“Of course,” he said in a steel-barbed rasp, “with all your experience—I’ve heard of you, Queen—I suppose the condition of this man’s clothing and its possible significance is childishly clear. But to my infantile mind it seems rather remarkable that— he’s got all his clothes on backwards !”
“Backwards?” said Nye with a groan. “Oh, good Lord.”
“Didn’t you notice, Mr. Nye?” rumbled Brummer, scowling. “Damnedest thing I ever saw.”
“Please, gentlemen,” murmured Ellery. “Specifically, Doctor?”
“His coat is on as if he’d got into it the wrong way, as if somebody held it open facing him and he wriggled into the sleeves and then buttoned himself up the back.”
“Masterly! Although not necessarily an exclusive diagnosis. Go on, sir.”
Brummer said peevishly: “Why in hell should a man put his coat on backwards? It’s nuts.”
“A strong word, Brummer, but inept. ‘Improbable’ would be more to the point. Did you ever try to put your coat on backwards?”
“I don’t see—” began the detective belligerently.
“Apparently not. I should explain that the improbability lies not in the donning of the coat, but in the buttoning.”
“How d’ye figure that?”
“Do you think you could put your coat on backwards and button it up yourself, with the buttons studding the vertebrae along your spinal column?
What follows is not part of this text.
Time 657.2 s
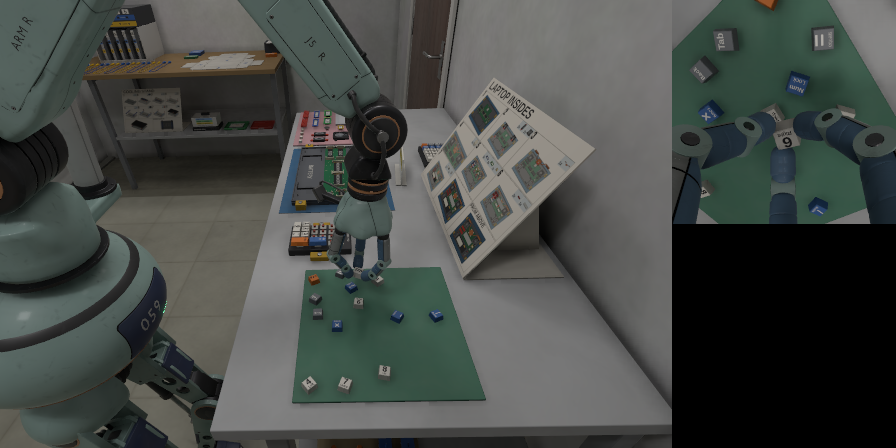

And the inverted, wrongly placed sleeves hampering the elevating possibilities of your arms?”
“I got you. Sure I could.”
“Well, perhaps so,” sighed Ellery. “Proceed, Doctor. Pardon the aside.”
“You’ll have to excuse me,” said the doctor abruptly. “I merely wished to call your attention—”
“But I assure you, Doctor—”
“If the police want me,” continued the cold-eyed man with a faint emphasis on the third word, “I shall be in my office. Good evening!” And he stumped past Ellery out of the room.
“A clear case of the frustration psychosis,” said Ellery. “Fool!”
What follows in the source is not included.